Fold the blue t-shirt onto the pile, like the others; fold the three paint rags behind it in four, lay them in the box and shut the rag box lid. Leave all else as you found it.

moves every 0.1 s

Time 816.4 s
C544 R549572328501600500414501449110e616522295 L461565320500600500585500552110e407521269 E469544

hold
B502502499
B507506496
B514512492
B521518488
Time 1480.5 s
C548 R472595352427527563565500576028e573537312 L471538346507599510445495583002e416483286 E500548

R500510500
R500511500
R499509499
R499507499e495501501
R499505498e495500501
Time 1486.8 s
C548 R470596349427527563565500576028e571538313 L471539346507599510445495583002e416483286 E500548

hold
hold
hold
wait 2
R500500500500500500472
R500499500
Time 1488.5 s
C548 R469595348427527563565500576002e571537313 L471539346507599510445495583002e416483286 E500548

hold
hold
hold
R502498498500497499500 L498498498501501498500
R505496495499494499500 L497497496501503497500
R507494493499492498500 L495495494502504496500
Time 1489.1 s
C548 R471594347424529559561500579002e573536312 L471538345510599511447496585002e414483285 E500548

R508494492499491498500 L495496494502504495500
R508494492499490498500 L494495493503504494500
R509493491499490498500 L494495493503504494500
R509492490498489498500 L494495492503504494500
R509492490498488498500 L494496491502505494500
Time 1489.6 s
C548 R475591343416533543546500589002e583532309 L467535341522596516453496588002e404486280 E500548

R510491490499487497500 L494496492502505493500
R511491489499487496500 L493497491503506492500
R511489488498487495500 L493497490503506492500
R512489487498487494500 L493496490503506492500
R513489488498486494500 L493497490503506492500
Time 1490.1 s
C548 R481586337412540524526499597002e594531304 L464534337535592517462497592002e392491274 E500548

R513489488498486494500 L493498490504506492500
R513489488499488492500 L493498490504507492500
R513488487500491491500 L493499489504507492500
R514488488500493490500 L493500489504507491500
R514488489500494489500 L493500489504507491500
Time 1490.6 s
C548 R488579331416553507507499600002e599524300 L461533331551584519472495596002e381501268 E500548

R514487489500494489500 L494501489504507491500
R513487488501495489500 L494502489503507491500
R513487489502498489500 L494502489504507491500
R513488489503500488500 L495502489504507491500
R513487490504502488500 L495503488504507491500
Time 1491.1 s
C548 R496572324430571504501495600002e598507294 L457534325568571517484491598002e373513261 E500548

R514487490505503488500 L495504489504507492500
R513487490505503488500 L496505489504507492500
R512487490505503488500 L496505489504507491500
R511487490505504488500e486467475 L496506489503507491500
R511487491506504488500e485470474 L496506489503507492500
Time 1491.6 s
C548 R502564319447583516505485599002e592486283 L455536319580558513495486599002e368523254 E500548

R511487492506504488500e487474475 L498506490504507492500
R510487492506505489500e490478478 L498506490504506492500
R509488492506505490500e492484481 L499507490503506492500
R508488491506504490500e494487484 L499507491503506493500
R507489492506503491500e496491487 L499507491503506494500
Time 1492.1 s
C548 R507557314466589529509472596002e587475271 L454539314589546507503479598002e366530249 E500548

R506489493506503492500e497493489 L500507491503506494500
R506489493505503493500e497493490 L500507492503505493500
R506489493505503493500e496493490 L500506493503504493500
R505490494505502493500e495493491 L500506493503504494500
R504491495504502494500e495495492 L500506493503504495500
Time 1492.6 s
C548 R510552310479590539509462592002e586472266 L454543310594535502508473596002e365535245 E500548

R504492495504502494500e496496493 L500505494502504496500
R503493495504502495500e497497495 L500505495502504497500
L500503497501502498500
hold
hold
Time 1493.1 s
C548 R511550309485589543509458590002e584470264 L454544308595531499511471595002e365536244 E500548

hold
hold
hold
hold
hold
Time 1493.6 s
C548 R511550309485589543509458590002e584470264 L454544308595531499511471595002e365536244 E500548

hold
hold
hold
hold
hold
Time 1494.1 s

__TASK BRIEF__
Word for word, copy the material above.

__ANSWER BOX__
Fold the blue t-shirt onto the pile, like the others; fold the three paint rags behind it in four, lay them in the box and shut the rag box lid. Leave all else as you found it.

moves every 0.1 s

Time 816.4 s
C544 R549572328501600500414501449110e616522295 L461565320500600500585500552110e407521269 E469544

hold
B502502499
B507506496
B514512492
B521518488
Time 1480.5 s
C548 R472595352427527563565500576028e573537312 L471538346507599510445495583002e416483286 E500548

R500510500
R500511500
R499509499
R499507499e495501501
R499505498e495500501
Time 1486.8 s
C548 R470596349427527563565500576028e571538313 L471539346507599510445495583002e416483286 E500548

hold
hold
hold
wait 2
R500500500500500500472
R500499500
Time 1488.5 s
C548 R469595348427527563565500576002e571537313 L471539346507599510445495583002e416483286 E500548

hold
hold
hold
R502498498500497499500 L498498498501501498500
R505496495499494499500 L497497496501503497500
R507494493499492498500 L495495494502504496500
Time 1489.1 s
C548 R471594347424529559561500579002e573536312 L471538345510599511447496585002e414483285 E500548

R508494492499491498500 L495496494502504495500
R508494492499490498500 L494495493503504494500
R509493491499490498500 L494495493503504494500
R509492490498489498500 L494495492503504494500
R509492490498488498500 L494496491502505494500
Time 1489.6 s
C548 R475591343416533543546500589002e583532309 L467535341522596516453496588002e404486280 E500548

R510491490499487497500 L494496492502505493500
R511491489499487496500 L493497491503506492500
R511489488498487495500 L493497490503506492500
R512489487498487494500 L493496490503506492500
R513489488498486494500 L493497490503506492500
Time 1490.1 s
C548 R481586337412540524526499597002e594531304 L464534337535592517462497592002e392491274 E500548

R513489488498486494500 L493498490504506492500
R513489488499488492500 L493498490504507492500
R513488487500491491500 L493499489504507492500
R514488488500493490500 L493500489504507491500
R514488489500494489500 L493500489504507491500
Time 1490.6 s
C548 R488579331416553507507499600002e599524300 L461533331551584519472495596002e381501268 E500548

R514487489500494489500 L494501489504507491500
R513487488501495489500 L494502489503507491500
R513487489502498489500 L494502489504507491500
R513488489503500488500 L495502489504507491500
R513487490504502488500 L495503488504507491500
Time 1491.1 s
C548 R496572324430571504501495600002e598507294 L457534325568571517484491598002e373513261 E500548

R514487490505503488500 L495504489504507492500
R513487490505503488500 L496505489504507492500
R512487490505503488500 L496505489504507491500
R511487490505504488500e486467475 L496506489503507491500
R511487491506504488500e485470474 L496506489503507492500
Time 1491.6 s
C548 R502564319447583516505485599002e592486283 L455536319580558513495486599002e368523254 E500548

R511487492506504488500e487474475 L498506490504507492500
R510487492506505489500e490478478 L498506490504506492500
R509488492506505490500e492484481 L499507490503506492500
R508488491506504490500e494487484 L499507491503506493500
R507489492506503491500e496491487 L499507491503506494500
Time 1492.1 s
C548 R507557314466589529509472596002e587475271 L454539314589546507503479598002e366530249 E500548

R506489493506503492500e497493489 L500507491503506494500
R506489493505503493500e497493490 L500507492503505493500
R506489493505503493500e496493490 L500506493503504493500
R505490494505502493500e495493491 L500506493503504494500
R504491495504502494500e495495492 L500506493503504495500
Time 1492.6 s
C548 R510552310479590539509462592002e586472266 L454543310594535502508473596002e365535245 E500548

R504492495504502494500e496496493 L500505494502504496500
R503493495504502495500e497497495 L500505495502504497500
L500503497501502498500
hold
hold
Time 1493.1 s
C548 R511550309485589543509458590002e584470264 L454544308595531499511471595002e365536244 E500548

hold
hold
hold
hold
hold
Time 1493.6 s
C548 R511550309485589543509458590002e584470264 L454544308595531499511471595002e365536244 E500548

hold
hold
hold
hold
hold
Time 1494.1 s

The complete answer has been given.